"Let me have the best solution worked out. Don't argue the matter. The difficulties will argue for themselves."
So wrote the wartime British Prime Minister Churchill in his note to Lord Mountbatten on the Mulberry floating harbours. That was in 1942. On September 29, 2008, President Bush sent his "best solution" to the lower house of the US Congress. It was the costliest $US700 billion rescue scheme known as, Troubled Assets Relief Program (TARP) for saving the US financial institutions from collapse. Under TARP, the government would purchase all bad debts and unwanted mortgage-backed securities for improving the balance sheets of failed credit institutions. The recapitalisation of insolvent banks would make them more liquid so credit would start flowing again. The US Treasury hopes that once the value of the purchased financial assets rises, they could be sold back and government would make profits.
The two-term President Bush leaves office in January 2009. The US Constitution does not allow a third term. So he does not have to worry about re-election.
Bush assumed that his own Republican Party members in the House of Representatives would vote for the bill, before sending it to Senate.
A stunning blow
As Churchill said, difficulties of the "best solution" argued for themselves. The House resoundingly rejected Bush's solution by 228 votes to 205.
Benjamin Disraeli drew the fine distinction between misfortune and calamity, when he spoke about his archrival.
"If Gladstone fell into the Thames that would be misfortune; and if anybody pulled him out, that I suppose would be a calamity." The US legislators felt just the same way. If the financial crisis was a misfortune, the bailout plan with implications of a huge tax burden on the electorate is indeed a calamity. The US Congressmen are seeking re-election in November! The bailout proposal was designed to benefit Wall Street fat cats and the greedy, badly managed credit institutions rather than help loan defaulters who had to lose their homes.
There was nothing in the plan to attract the electorate.
The "sweeteners" The US and the world were shocked. The American credit crisis contagion was spreading fast across the globe. Since European and Asian financial institutions have purchased mortgage-backed securities from the US investment banks, they were anxiously awaiting a quick reversal of the misfortune. Simplistic as the bailout plan looked, critics raised questions whether the "cash for trash" plan would work out. Most of the mortgage loans were of doubtful quality, as the lenders pushed sub-prime loans to borrowers with poor credit histories.
Realising the concerns of the members of the House, the Senate added a few "sweeteners" so that the House could favourably consider it again.
These included increased protection for saving deposits, increased child tax credits, more aid for hurricane victims, tax breaks for renewable energy and higher starting limits to alternative minimum tax.
The notable revision relates to provision of solid support for depositors in terms of bank deposit insurance. The current limit of $US100,000 has been raised to $US250,000.
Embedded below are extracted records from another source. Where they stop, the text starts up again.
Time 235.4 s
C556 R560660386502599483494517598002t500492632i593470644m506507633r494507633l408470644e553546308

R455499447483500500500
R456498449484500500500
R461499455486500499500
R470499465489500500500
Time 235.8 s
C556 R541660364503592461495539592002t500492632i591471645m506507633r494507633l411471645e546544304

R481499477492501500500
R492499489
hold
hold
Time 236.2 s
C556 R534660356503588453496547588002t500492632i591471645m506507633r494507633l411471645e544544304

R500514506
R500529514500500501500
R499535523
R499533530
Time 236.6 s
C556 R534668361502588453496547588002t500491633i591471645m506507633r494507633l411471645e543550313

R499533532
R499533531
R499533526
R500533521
During uncertainties, savers hesitate to buy any financial assets. They put their savings in banks as deposits. Indeed the raising of deposit insurance limit is a right step so that banks would get more liquidity from would-be savers.
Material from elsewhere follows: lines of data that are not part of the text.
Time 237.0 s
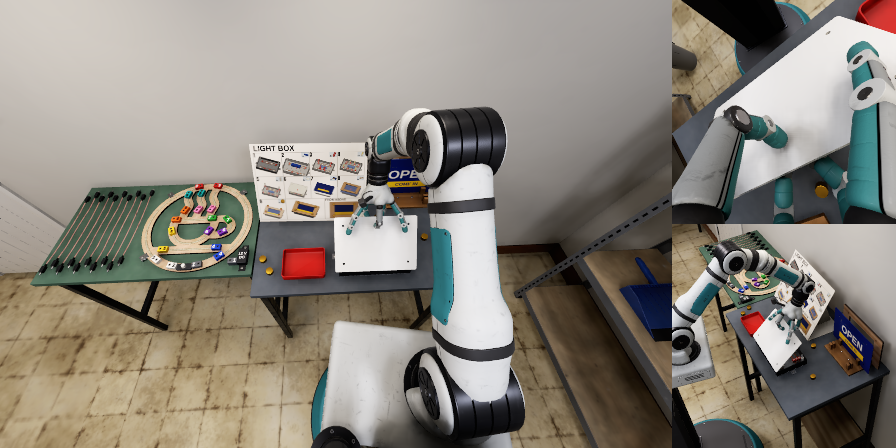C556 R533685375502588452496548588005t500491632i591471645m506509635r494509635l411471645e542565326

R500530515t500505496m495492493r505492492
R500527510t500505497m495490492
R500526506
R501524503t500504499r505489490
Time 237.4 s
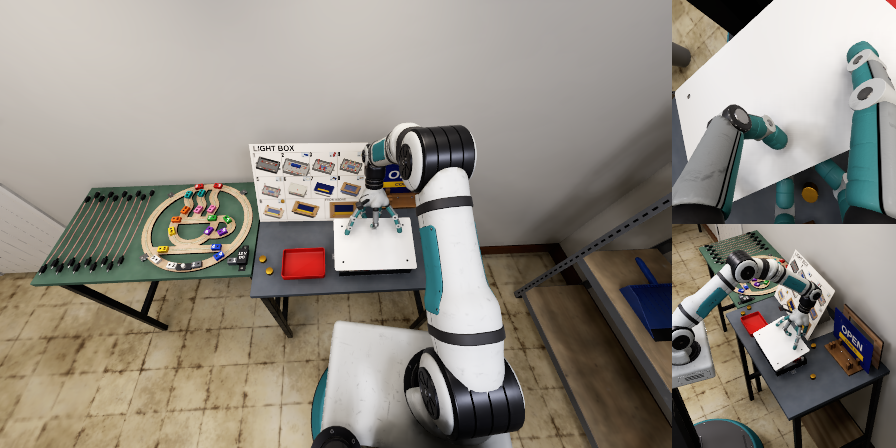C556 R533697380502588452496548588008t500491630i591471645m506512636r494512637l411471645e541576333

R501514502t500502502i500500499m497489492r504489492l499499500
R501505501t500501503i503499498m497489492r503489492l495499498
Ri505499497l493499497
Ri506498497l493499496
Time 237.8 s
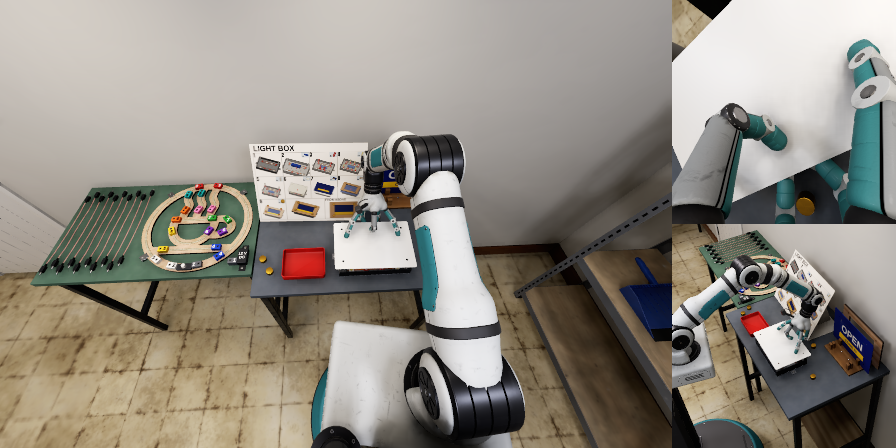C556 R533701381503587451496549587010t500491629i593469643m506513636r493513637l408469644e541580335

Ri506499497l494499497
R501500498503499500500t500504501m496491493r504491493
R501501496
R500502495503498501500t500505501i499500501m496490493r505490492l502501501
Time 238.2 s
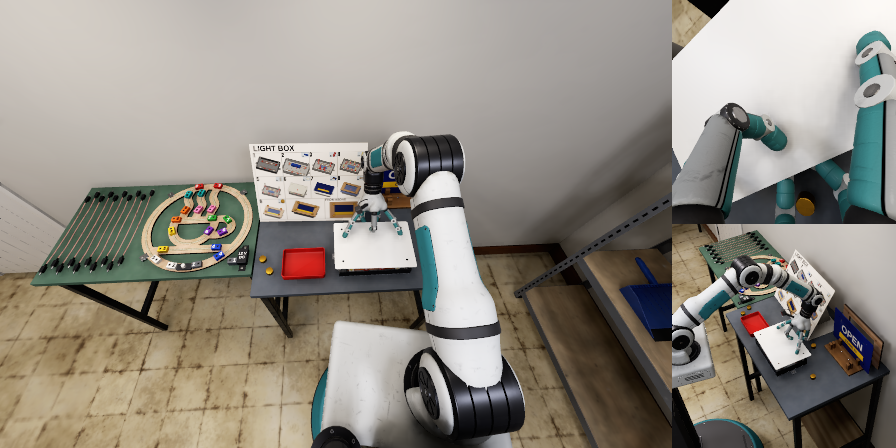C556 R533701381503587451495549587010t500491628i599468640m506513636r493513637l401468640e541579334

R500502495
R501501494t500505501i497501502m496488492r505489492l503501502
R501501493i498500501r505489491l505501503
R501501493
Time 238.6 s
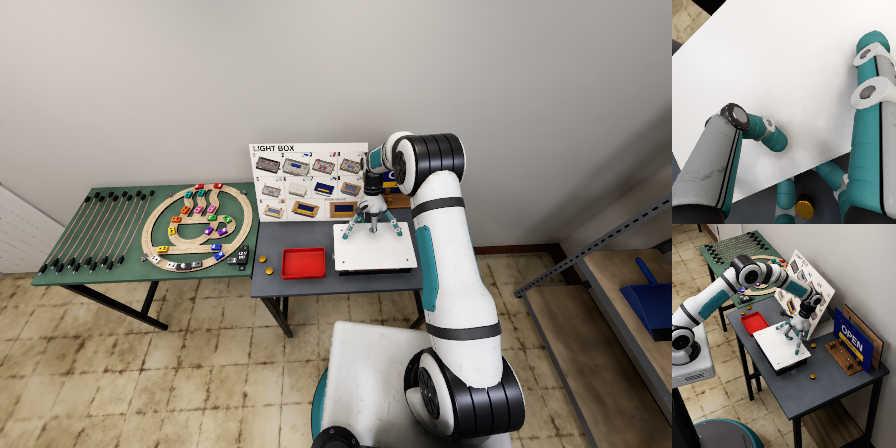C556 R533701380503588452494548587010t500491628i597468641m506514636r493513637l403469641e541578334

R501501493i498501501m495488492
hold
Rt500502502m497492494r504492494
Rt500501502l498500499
The Senate passed the revised bill and sent it to the House.
When it came to the House, there were a few more add-ons. These lollipops have nothing to do with credit institutions. They included an excise tax exemption for a very specific type of arrow used by child archers, a $478 million tax incentive scheme to encourage movie companies to continue producing films in US, and measures to allow employers to provide benefits to employees who commute to work by bike. The cost of the bill rose to $US800 billion. Much to the relief of Bush, it was approved on October 3 with 263 in favour as against 171.
Will the bailout work?
The attention now shifts to the US Treasury.
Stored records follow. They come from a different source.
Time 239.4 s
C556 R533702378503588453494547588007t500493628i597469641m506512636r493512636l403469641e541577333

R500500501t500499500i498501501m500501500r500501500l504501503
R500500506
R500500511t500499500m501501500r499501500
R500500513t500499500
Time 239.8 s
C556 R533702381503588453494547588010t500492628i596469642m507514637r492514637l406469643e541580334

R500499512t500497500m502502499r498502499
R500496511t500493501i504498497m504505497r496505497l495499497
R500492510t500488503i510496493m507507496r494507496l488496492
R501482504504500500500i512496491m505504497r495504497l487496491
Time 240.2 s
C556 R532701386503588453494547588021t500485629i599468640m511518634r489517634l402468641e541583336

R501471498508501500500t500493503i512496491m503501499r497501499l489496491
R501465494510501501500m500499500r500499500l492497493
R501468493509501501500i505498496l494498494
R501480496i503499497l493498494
It has to set up one of the world's largest asset management firms and put a dollar value on assets that no one wants.
As the complicated process of buying bad debts would begin with due caution, it would take several months for any effects to be felt.
The latest US employment figures reveal there were 159,000 job losses in September.
It was the ninth consecutive monthly reduction, amounting to a cumulative loss of 760,000 jobs since January.
It is expected that the US central bank would further reduce the short term interest rate from 2%, for reviving the economy.
The Bush administration has done all that it could. It is now left to the next President to make a sweeping overhaul of financial regulation. The outlook is grim. So, we return to Churchill's robust optimism: "The United States invariably does the right thing, after having exhausted every other alternative."
Associate Professor Jayaraman teaches economics at the University of the South Pacific.